March 2004

March Global
Angela Dansby
South Africa: The Lion's Share of Paradise
For an unusual outdoor adventure, South Africa is the place to go if you don't mind traveling halfway across the world and have at least 10 days to travel. The wildlife is amazingly up close and personal, the culture is an interesting Anglo-Dutch-African-Indian mix and the wine country is spectacular with sprawling estates and grape vines set against a mountainous backdrop. While nature is the country's calling, there is no shortage of great restaurants, bars, and nightlife in major cities. But don't go to South Africa for its club scene. Here, scenery is the scene

Drinking South African Pinotage at sunset in Kruger National Park or a nearby private game reserve is an unforgettable experience. Your safari jeep pulls off a dirt road into the tall grass and your ranger and tracker set up a TV tray with biltong (dried, chewy bits of kudu meat) and red wine. Lions call to each other in the distance and a number of other sounds make you wonder what else surrounds and watches you as night falls. The buzz of nature in your ears and buzz of wine in your head catapults you as far away from city life as possible. Then the night game drive begins.

You might see lions on a hunt, a leopard eating an impala or elephants tearing down trees. Then you come back to the bush camp for dinner around a boma (semi-enclosed fire pit). Local meats, such as springbok and ostrich, are served in gourmet fashion. You hear some rustling in the grass nearby. The ranger peers outside of the boma and shines a flashlight down the path where a Cape buffalo is caught like a deer in headlights.

A typical safari involves two game drives a day, at sunrise and sunset as the heat of the day drives the animals away; they hunt at dawn and dusk. Waking up at 5 AM to the sound of beating drums is not bad on safari. Upscale bush camps offer coffee and rusks (hard scones) delivered to your tent as motivation to get you out of your warm, mosquito-net-covered bed.

The first game drive of the day lasts until well after sunrise, followed by breakfast in the middle of the bush and a nature walk. A pistol-bearing ranger leads the charge, noting sights and sounds on the way back to the bush camp, such as a mamba snake hissing from a tree that can kill you within 30 minutes of a bite if not treated. Needless to say, don't beat around the bush without a guide or else the hyenas will have the last laugh.
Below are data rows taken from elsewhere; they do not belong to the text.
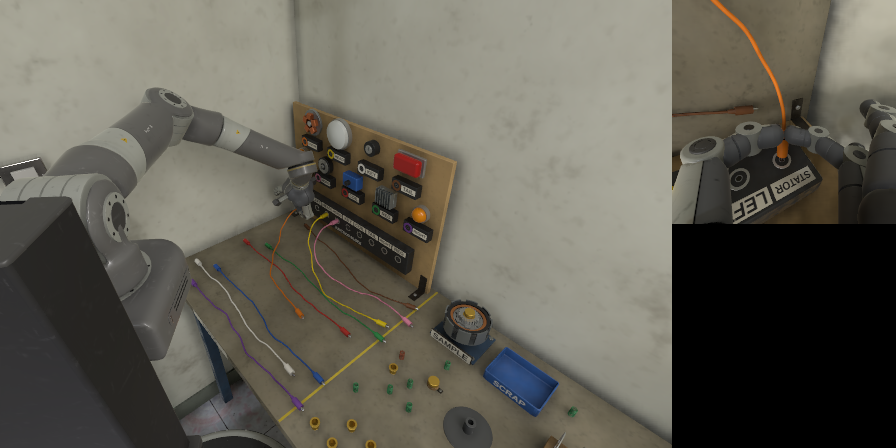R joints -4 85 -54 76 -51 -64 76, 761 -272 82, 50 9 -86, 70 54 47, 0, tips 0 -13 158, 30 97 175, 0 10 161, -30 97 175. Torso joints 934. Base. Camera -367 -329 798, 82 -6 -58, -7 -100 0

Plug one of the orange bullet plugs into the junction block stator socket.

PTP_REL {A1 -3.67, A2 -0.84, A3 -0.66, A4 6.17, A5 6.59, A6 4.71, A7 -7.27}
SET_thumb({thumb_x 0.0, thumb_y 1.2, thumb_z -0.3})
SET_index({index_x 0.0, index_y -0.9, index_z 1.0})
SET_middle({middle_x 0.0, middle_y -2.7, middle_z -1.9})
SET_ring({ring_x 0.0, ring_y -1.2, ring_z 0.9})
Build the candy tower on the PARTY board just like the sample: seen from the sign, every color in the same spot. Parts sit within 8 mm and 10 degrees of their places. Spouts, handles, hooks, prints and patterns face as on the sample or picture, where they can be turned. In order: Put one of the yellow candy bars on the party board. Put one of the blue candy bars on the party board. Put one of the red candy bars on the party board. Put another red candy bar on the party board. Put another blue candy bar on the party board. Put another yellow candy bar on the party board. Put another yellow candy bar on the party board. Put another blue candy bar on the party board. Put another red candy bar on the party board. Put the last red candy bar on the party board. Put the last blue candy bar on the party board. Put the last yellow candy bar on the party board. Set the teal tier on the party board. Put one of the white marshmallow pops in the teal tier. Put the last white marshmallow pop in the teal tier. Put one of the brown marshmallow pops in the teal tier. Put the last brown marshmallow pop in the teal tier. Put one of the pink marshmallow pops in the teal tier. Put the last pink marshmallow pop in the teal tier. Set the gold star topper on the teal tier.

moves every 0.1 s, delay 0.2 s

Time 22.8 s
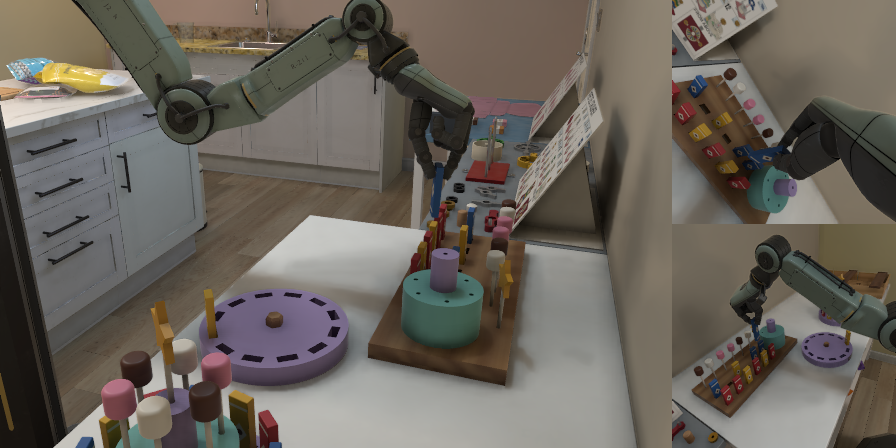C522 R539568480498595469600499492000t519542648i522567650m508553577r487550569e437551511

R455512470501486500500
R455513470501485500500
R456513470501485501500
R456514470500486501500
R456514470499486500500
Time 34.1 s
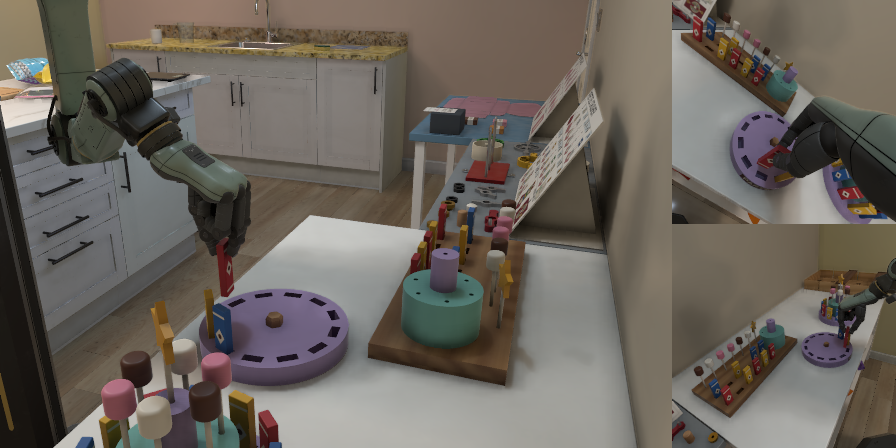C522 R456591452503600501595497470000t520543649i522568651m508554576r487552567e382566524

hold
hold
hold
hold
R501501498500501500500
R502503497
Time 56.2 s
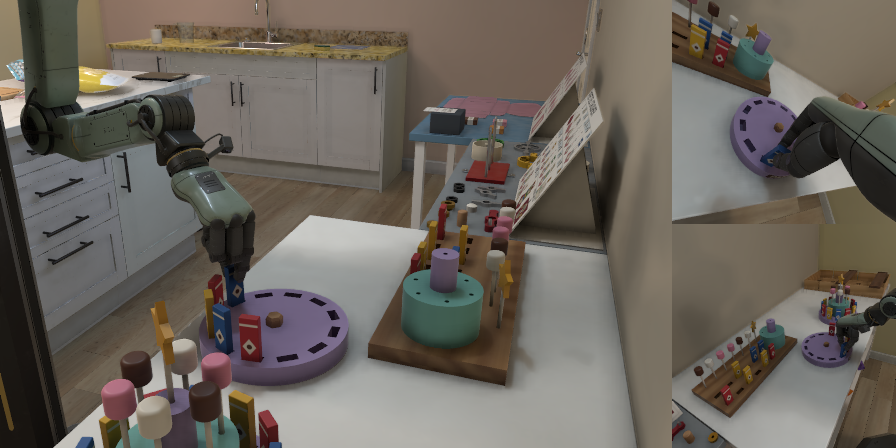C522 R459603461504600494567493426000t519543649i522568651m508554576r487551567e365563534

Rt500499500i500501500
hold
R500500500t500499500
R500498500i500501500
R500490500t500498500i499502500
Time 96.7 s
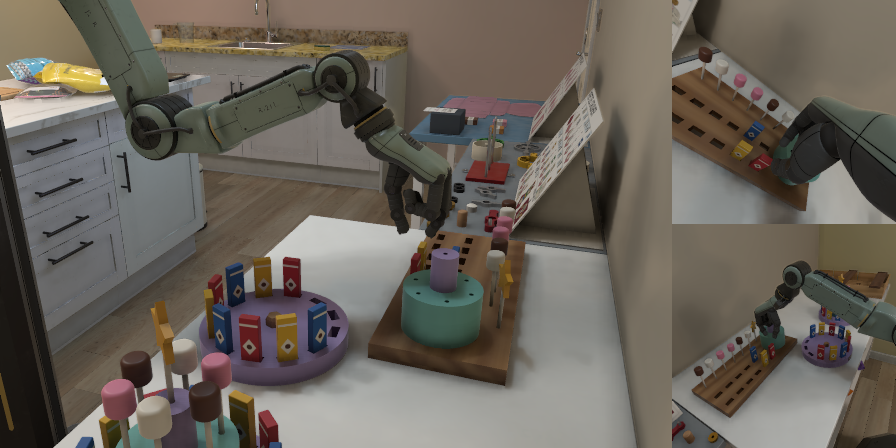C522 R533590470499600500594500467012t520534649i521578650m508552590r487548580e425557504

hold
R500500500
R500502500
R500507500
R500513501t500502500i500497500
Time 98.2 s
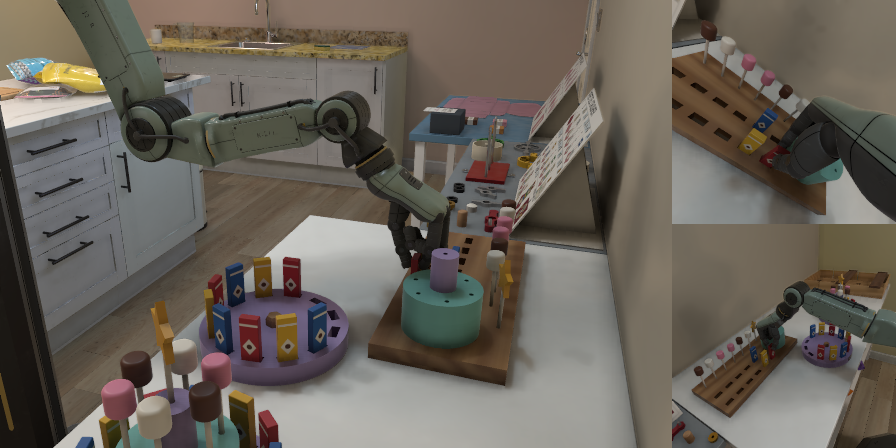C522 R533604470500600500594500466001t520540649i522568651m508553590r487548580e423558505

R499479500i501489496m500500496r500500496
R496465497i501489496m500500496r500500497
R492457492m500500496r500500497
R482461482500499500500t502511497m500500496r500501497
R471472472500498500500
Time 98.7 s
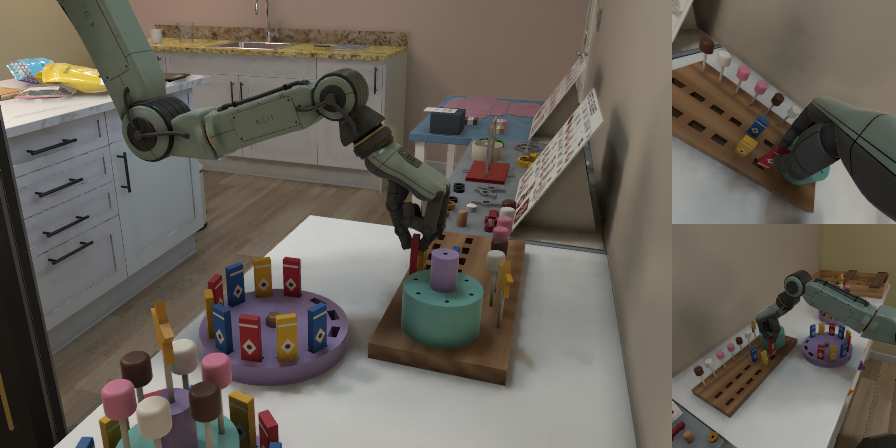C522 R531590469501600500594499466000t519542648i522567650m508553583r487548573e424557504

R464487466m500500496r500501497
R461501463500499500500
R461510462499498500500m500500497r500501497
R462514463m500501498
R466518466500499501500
You chill out like the animals during the heat of the day, chasing vervet monkeys around the camp, sunbathing with mongooses or laughing at an elephant that thinks the swimming pool is a watering hole. Lunch is so good you think that Trotter's-to-Go has come a long way. Then you rest up to do the whole safari cycle all over again with the hope of seeing the Big Five ­ a black rhino, Cape buffalo, elephant, leopard and lion. It's an adventurer's, nature lover's, and photographer's dream.

Be forewarned, a South African safari is not for the faint-hearted, arachnophobic or five-star- hotel-seeking-yuppie. You will see animals of all kinds ­ from the flying bush baby at night to three-ton hippos by day ­ as well as huge spiders, reptiles, and sometimes blood and guts as it is survival of the fittest in the bush. Your jeep may be bluff-charged by an elephant, sandwiched between a herd of buffalo and hungry lions or pawed by adorable leopard cubs that will bite your hand off if you're dumb enough to try to pet them.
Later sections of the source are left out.